En l’occurrence, cette technique nécessite de bien comprendre les nombreux biais qui peuvent affecter cette méthode et les modèles d’inférence causale sont réputés difficiles à interpréter.
« Une organisation peut in fine envoyer une promotion à 20 % de ses clients qui seront le plus tentés de renouveler leur abonnement dans ces conditions », avance Christina Hsiao.
Plus de moyens pour contrôler les risques et auditer les modèles
Mais c’est bien sûr les sujets de la transparence et de confiance – ou plus prosaïquement de la gouvernance – que Dataiku concentre ses efforts.
Une des fonctionnalités clés de Dataiku 12 se nomme « Machine Learning Overrrides ». L’idée est d’appliquer des garde-fous, une « couche supplémentaire de contrôle humain », applicable aux prédictions d’un modèle. Selon Dataiku, il s’agit d’éviter la prédiction de valeurs aberrantes, de se conformer aux réglementations et de « faire respecter les limites éthiques ».
Pour cela, Dataiku s’appuie sur un moteur de règles de type IFTTT (« if then, then that »). Ces règles peuvent être définies via un système de filtres ou à l’aide de formules. Une formule se décompose en deux parties : la première spécifie les conditions de déclenchement (if then) et l’autre le résultat attendu dans une ligne d’une table (then that). Un modèle peut être soumis au contrôle de plusieurs règles, mais une seule d’entre elles peut s’appliquer à la fois.
Dans sa vidéo d’introduction, Dataiku donne l’exemple d’un vendeur automobile qui souhaite limiter la valeur de revente minimale et maximale estimée d’un véhicule endommagé. L’interface permet d’identifier simplement quand ces règles ont été appliquées et de retrouver la valeur prédite par un modèle en première instance.
De manière générale, cela permettrait d’éviter de subir le suréchantillonnage, de pallier le faible volume de données, ou encore les différences – même infimes – entre les données de tests et de production.

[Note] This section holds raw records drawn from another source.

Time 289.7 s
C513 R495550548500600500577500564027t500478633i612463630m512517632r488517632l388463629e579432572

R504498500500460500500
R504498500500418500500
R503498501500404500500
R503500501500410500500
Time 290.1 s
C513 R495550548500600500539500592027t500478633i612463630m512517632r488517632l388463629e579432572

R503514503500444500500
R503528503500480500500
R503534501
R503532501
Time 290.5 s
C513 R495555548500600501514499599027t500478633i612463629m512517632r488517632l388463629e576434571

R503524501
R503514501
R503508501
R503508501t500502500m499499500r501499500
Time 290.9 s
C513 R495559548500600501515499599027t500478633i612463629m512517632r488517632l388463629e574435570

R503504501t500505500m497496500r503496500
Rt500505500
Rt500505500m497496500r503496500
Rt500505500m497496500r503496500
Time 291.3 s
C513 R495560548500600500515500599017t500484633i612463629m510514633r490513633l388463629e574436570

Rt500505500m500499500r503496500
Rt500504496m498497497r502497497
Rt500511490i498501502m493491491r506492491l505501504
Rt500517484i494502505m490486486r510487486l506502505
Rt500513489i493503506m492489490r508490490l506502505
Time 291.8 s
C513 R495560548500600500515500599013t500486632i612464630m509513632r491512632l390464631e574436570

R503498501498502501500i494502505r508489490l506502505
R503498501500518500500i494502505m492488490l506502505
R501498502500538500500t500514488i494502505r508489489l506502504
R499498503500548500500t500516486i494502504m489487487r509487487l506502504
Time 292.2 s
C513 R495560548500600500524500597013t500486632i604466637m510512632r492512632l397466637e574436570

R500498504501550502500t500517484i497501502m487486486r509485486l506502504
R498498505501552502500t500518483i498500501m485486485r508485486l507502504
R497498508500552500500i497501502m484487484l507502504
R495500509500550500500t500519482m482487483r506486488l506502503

Outre un renforcement du contrôle des résultats, Dataiku veut faciliter l’explicabilité des modèles. La fonctionnalité « Universal Feature Importance » doit permettre rendre compréhensible le fonctionnement d’un plus grand nombre de modèles qu’auparavant, et ce, de manière agnostique. Pour ce faire, Dataiku s’appuie sur la valeur de Shapley (et non plus uniquement sur l’indice de Gini), mais a amélioré aussi son interface de visualisation et a rendu compatible son système d’explicabilité avec les modèles MLFlow importés dans sa plateforme.
À l’aide d’un diagramme, les décideurs et les data scientists peuvent visualiser rapidement les variables importantes qui déterminent les prédictions d’un modèle. Mais il est également possible de visualiser de manière plus détaillée les effets des paramètres sur la prédiction et leurs interdépendances à l’aide de nuages de points.
« [Dataiku] s’attache à aider ses clients à avancer en toute confiance dans leurs initiatives en matière d’IA, tout en garantissant la confiance et en réduisant les risques », juge pour sa part Mike Leone, analyste chez Enterprise Strategy Group, une filiale de Techtarget aussi propriétaire du MagIT.
Un centre d’aide infusé
Par ailleurs, l’éditeur renforce les capacités introduites à partir de DSS 11. La précédente mise à jour apportait des fonctionnalités réclamées par la « communauté technique ». En l’occurrence, Dataiku avait ajouté des Code Studio, c’est-à-dire des espaces pour exécuter des IDE et des applications Web. L’objectif : pouvoir réaliser des transformations (des recettes dans le jargon Dataiku) en Python, SQL, R depuis Visual Studio Code, JupyterLab et RStudio Server. Depuis, l’éditeur a ajouté la prise en charge de Streamlit, la technologie acquise par Snowflake.
Si Dataiku entend faciliter le travail des data scientists, des statisticiens et des data analysts les plus avancés, il n’oublie les utilisateurs métier. En ce sens, il a revu son système en proposant un data catalog dédié permettant de retrouver et partager les collections de jeux de données, les sources et les connecteurs par équipe ou par cas d’usage.
Enfin, il intègre un centre d’aide à même l’interface d’un projet pour accéder à la documentation, trouver des tutoriels, recommander de la lecture et d’autres éléments pouvant servir à la formation d’un débutant.